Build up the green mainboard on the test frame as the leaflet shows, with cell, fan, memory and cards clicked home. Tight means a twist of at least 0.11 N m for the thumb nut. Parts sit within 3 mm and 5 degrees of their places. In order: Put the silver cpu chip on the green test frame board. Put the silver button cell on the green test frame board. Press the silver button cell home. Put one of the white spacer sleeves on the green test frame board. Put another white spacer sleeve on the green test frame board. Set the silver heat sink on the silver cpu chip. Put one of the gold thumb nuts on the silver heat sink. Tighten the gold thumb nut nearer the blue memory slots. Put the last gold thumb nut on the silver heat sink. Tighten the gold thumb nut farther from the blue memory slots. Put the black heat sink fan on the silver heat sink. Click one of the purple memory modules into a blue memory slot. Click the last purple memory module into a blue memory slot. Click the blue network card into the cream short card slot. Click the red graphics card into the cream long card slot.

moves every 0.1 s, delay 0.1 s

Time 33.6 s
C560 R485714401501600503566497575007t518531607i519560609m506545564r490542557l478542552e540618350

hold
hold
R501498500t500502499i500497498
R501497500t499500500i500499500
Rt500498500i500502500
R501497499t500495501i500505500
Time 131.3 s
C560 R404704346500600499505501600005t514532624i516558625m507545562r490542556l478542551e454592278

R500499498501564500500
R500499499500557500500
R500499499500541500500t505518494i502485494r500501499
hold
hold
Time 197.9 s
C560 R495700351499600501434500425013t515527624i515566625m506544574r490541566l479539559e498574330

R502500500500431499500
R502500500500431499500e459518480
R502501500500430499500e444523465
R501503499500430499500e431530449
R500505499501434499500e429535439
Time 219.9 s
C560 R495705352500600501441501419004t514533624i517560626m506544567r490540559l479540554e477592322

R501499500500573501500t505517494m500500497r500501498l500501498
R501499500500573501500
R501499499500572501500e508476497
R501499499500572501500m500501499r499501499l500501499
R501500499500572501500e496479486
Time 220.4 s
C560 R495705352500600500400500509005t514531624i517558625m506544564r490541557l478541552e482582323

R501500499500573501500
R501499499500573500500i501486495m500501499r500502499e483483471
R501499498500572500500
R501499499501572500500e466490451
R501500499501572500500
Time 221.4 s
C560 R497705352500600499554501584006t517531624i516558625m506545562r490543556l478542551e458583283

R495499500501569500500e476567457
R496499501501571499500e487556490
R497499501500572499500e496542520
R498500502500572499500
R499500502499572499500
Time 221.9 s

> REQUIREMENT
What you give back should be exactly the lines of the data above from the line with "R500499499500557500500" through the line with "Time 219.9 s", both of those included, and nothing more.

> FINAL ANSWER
R500499499500557500500
R500499499500541500500t505518494i502485494r500501499
hold
hold
Time 197.9 s
C560 R495700351499600501434500425013t515527624i515566625m506544574r490541566l479539559e498574330

R502500500500431499500
R502500500500431499500e459518480
R502501500500430499500e444523465
R501503499500430499500e431530449
R500505499501434499500e429535439
Time 219.9 s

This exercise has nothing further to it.